Claire washed down the Xanax with a swallow from a bottle of water. “It wasn't hard, actually. Do you remember Riley Boldin? The programmer at Jupiter that I introduced you to?”
“The one with the crush on you.”
“Uh, right. Well, I went to Jupiter's offices and visited Riley. They let me go back to the due diligence room because they don't know yet that I've been fired. They still have my security pass on file. Technically, I'm still employed by Reynolds until the end of the month. I stopped by Riley's office and chatted him up about what he was working on. He was very happy to talk.”
“I'll bet he was.”
“I asked Riley about all of the high-tech security at Jupiter guarding the encryption keys, and he told me that one of the projects he was working on involved ‘testing key strength' or something like that. He said that it was such a pain for him to constantly go through the biometric scanners and other security devices of the SCIF facility that he had managed to obtain a complete set of the encryption keys that he kept at his workstation. He said even his supervisor didn't know that he had it. He held up this little memory stick. He called it ‘the keys to the kingdom.'”
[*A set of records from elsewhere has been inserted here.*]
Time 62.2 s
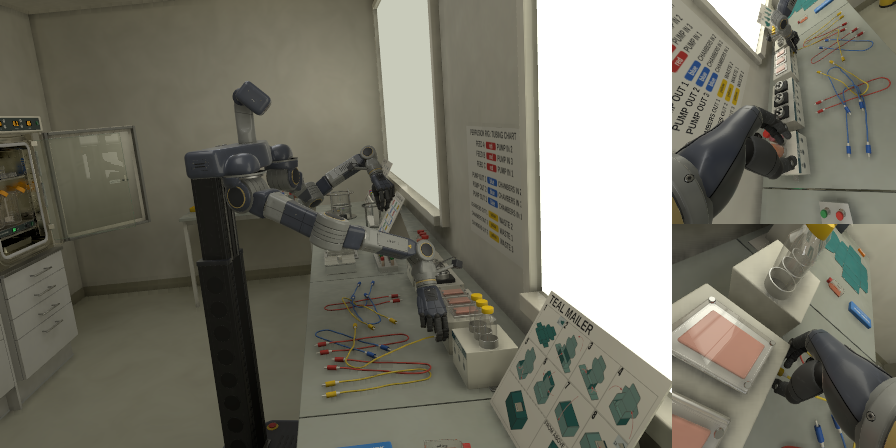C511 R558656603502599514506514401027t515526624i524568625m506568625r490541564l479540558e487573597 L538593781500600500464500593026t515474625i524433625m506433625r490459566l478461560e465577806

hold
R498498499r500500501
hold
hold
“But how did you know that the stick contained the keys to the Clipper Chip, and not just Jupiter's standard encryption keys?”
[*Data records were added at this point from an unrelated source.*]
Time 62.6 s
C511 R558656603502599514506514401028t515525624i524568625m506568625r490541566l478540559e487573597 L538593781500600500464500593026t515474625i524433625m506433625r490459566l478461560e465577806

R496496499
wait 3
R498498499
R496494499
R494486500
“I told him that as part of the due diligence, I'd noticed that there seemed to be connections between Jupiter and the NSA, but I couldn't figure out what was going on.
“He said that he knew all about that stuff, but it was top secret. If that sort of information was going to be disclosed to Reynolds Fincher as part of due diligence, the okay would have to come from senior management.
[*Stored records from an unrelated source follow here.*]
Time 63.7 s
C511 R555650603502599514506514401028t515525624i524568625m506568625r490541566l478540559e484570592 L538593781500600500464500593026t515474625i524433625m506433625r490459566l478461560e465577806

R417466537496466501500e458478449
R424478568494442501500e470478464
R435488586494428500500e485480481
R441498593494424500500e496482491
“I pointed at the memory stick and said, ‘I bet all of the secrets are on that little memory stick.' He just laughed and said, ‘Like I told you—keys to the kingdom.'”
Will recalled his indiscretion with Katya regarding the Jupiter acquisition and wondered how many times throughout history the most precious secrets had been disclosed because a guy wanted to impress a girl. “So how did you manage to get it?” he asked.
“I asked him to get me a cup of coffee, and while he was gone I put the memory stick in my pocket. I was gone before he got back.”
“But he's going to know that you took it,” Will said.
“Yes, but I don't think he'll tell because he'd probably lose his job if he did. He wasn't supposed to have his own copy of the keys.” Claire walked over to her answering machine and played a message.
Riley Boldin's voice on the tape crackled fuzzily, but his desperation came through loud and clear. “Claire, this is Riley. I know that you took something from my office today. That was incredibly uncool. You have no idea how serious this is. Please call me right away or we could both be in a lot of trouble.”
Claire removed a silver memory stick from her pocket. “What do you think I should do now?” she asked.